On 6 December 2012, in McCarthy & Stone (Developments) Ltd & Another v HMRC [2013] UKFTT 727 (TC), the FTT Judge upheld the appeal. The FTT ruled that there was a single zero rated supply. So the input tax on the communal area furnishings could be deducted.

On 8 February 2013, HMRC applied to the FTT for leave to appeal to the Upper Tribunal (“UT”) against the part of the FTT’s decision concerning the accounting periods after 1 April 1989 when some tax changes effected by the Finance Act 1989 came in.
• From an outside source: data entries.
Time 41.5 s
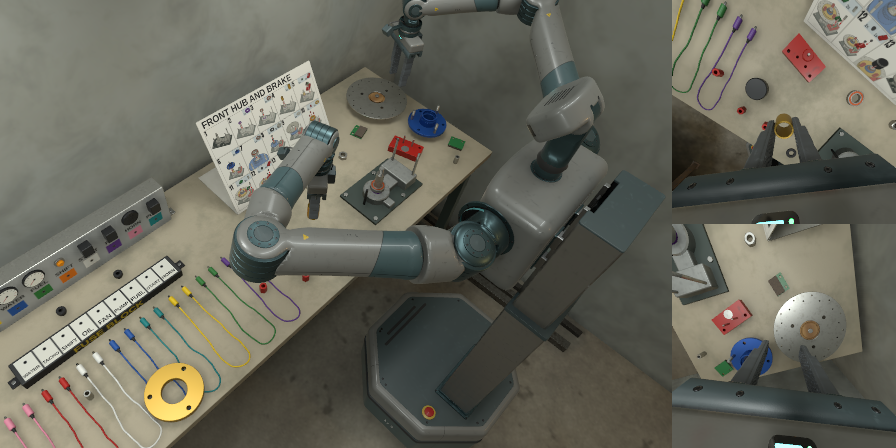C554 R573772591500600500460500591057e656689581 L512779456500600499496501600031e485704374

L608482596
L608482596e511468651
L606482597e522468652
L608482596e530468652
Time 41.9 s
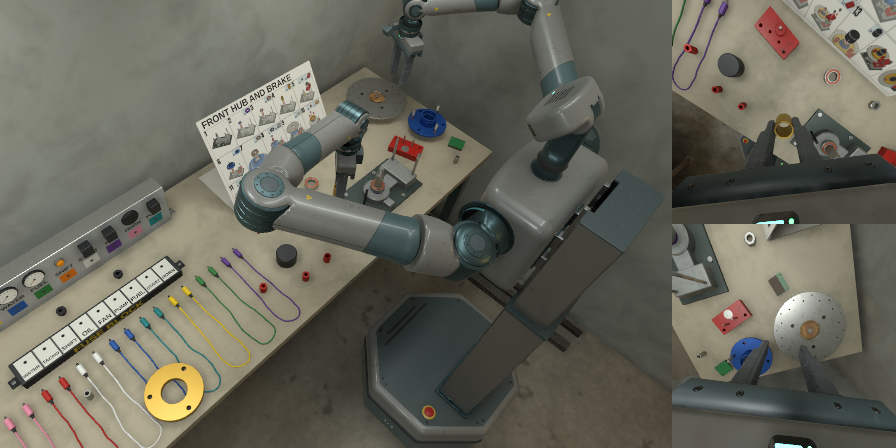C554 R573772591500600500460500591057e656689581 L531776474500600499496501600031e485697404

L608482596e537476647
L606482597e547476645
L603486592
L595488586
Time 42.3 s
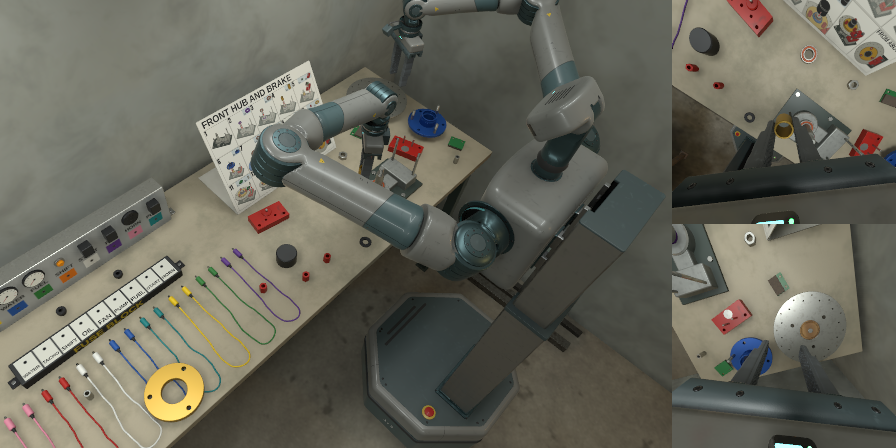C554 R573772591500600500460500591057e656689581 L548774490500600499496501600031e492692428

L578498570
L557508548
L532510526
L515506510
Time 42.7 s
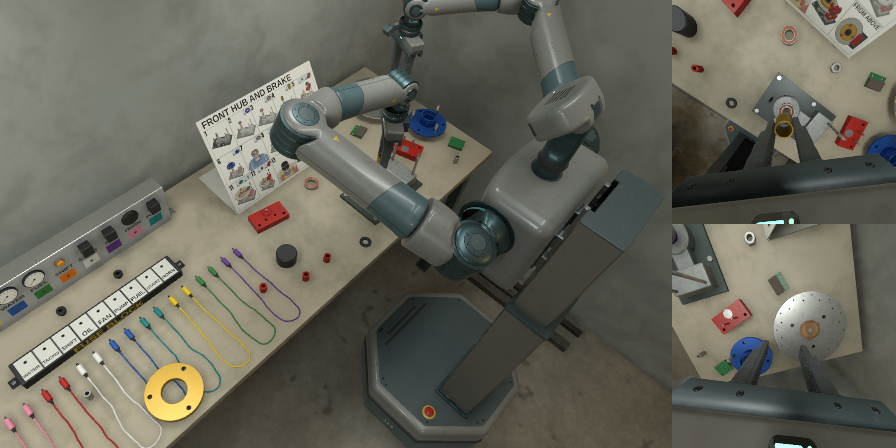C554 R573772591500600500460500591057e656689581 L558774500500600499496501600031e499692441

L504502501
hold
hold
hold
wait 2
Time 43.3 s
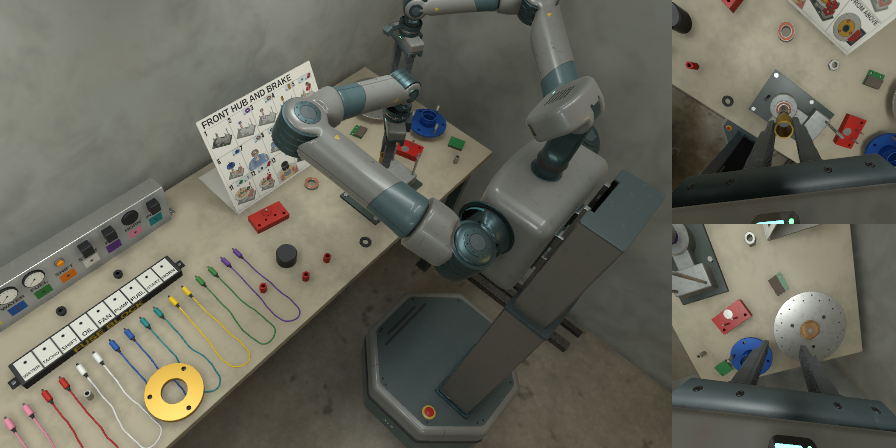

On 4 April 2013, the FTT granted HMRC leave to appeal. FTT staff emailed notification of this to HMRC and McCarthy & Stone’s representatives, Deloitte LLP (“Deloitte”), on the same day.

Rule 23(2)(a) of the Tribunal Procedure (Upper Tribunal) Rules 2008 (“the UT Rules”) says an appellant must give a notice of appeal to the Upper Tribunal in enough time that it is received within one month after the date on which the FTT sent the decision notice giving leave to the appellant. Thus, the period of one month here expired on 4 May 2013 but, since 4 May 2013 was a Saturday, the time limit was automatically pushed back, by Rule 12(2) of the UT Rules, to 5:00 pm the following Monday 6 May 2013. However HMRC only provided their notice of appeal to the UT 56 days late on 1 July 2013.

Having regard to all the circumstances of the case and the overriding objective of the UT Rules, the court felt that the two requirements specifically mentioned in the new CPR 3.9, predominated (1) the need for appeals to be conducted efficiently and (2) the need to enforce compliance with the UT Rules.

The judge therefore concluded that HMRC’s application to submit a notice of appeal after the time limit has expired should be refused. The Judge said that had he only been considering the factors listed in the old procedural rule CPR 3.9 he would, on balance, have granted HMRC’s application but the requirements in the new CPR 3.9 bore greater weight.

This blog is posted as a matter of general interest. It does not remove the need to seek proper legal advice in individual cases.